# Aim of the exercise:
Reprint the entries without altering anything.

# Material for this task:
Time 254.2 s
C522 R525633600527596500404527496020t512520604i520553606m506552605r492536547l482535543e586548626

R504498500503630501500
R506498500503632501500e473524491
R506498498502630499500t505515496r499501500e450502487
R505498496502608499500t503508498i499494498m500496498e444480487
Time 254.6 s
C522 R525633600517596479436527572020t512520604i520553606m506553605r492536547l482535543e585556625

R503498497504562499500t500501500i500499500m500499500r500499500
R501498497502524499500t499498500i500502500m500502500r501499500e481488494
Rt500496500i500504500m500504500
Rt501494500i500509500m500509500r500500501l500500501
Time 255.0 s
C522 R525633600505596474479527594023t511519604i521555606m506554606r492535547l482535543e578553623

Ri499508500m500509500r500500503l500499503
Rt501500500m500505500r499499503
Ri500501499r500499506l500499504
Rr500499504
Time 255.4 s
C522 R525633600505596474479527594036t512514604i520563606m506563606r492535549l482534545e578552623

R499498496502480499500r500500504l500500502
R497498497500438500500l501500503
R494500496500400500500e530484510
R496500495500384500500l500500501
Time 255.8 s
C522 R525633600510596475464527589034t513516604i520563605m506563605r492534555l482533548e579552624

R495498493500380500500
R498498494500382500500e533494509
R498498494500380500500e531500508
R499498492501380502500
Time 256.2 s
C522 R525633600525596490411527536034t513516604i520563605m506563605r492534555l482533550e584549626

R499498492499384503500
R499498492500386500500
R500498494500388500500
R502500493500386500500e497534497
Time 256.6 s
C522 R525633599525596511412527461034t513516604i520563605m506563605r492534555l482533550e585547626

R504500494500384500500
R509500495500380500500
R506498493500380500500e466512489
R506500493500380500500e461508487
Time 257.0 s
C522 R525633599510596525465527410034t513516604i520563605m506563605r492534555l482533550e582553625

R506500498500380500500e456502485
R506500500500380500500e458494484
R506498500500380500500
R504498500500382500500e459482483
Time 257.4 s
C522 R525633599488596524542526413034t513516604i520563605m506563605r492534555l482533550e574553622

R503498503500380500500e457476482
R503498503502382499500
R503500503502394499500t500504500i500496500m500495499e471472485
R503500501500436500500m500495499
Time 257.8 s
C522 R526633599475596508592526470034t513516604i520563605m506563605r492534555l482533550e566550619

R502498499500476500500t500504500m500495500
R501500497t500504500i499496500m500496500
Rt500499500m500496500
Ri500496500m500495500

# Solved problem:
Time 254.2 s
C522 R525633600527596500404527496020t512520604i520553606m506552605r492536547l482535543e586548626

R504498500503630501500
R506498500503632501500e473524491
R506498498502630499500t505515496r499501500e450502487
R505498496502608499500t503508498i499494498m500496498e444480487
Time 254.6 s
C522 R525633600517596479436527572020t512520604i520553606m506553605r492536547l482535543e585556625

R503498497504562499500t500501500i500499500m500499500r500499500
R501498497502524499500t499498500i500502500m500502500r501499500e481488494
Rt500496500i500504500m500504500
Rt501494500i500509500m500509500r500500501l500500501
Time 255.0 s
C522 R525633600505596474479527594023t511519604i521555606m506554606r492535547l482535543e578553623

Ri499508500m500509500r500500503l500499503
Rt501500500m500505500r499499503
Ri500501499r500499506l500499504
Rr500499504
Time 255.4 s
C522 R525633600505596474479527594036t512514604i520563606m506563606r492535549l482534545e578552623

R499498496502480499500r500500504l500500502
R497498497500438500500l501500503
R494500496500400500500e530484510
R496500495500384500500l500500501
Time 255.8 s
C522 R525633600510596475464527589034t513516604i520563605m506563605r492534555l482533548e579552624

R495498493500380500500
R498498494500382500500e533494509
R498498494500380500500e531500508
R499498492501380502500
Time 256.2 s
C522 R525633600525596490411527536034t513516604i520563605m506563605r492534555l482533550e584549626

R499498492499384503500
R499498492500386500500
R500498494500388500500
R502500493500386500500e497534497
Time 256.6 s
C522 R525633599525596511412527461034t513516604i520563605m506563605r492534555l482533550e585547626

R504500494500384500500
R509500495500380500500
R506498493500380500500e466512489
R506500493500380500500e461508487
Time 257.0 s
C522 R525633599510596525465527410034t513516604i520563605m506563605r492534555l482533550e582553625

R506500498500380500500e456502485
R506500500500380500500e458494484
R506498500500380500500
R504498500500382500500e459482483
Time 257.4 s
C522 R525633599488596524542526413034t513516604i520563605m506563605r492534555l482533550e574553622

R503498503500380500500e457476482
R503498503502382499500
R503500503502394499500t500504500i500496500m500495499e471472485
R503500501500436500500m500495499
Time 257.8 s
C522 R526633599475596508592526470034t513516604i520563605m506563605r492534555l482533550e566550619

R502498499500476500500t500504500m500495500
R501500497t500504500i499496500m500496500
Rt500499500m500496500
Ri500496500m500495500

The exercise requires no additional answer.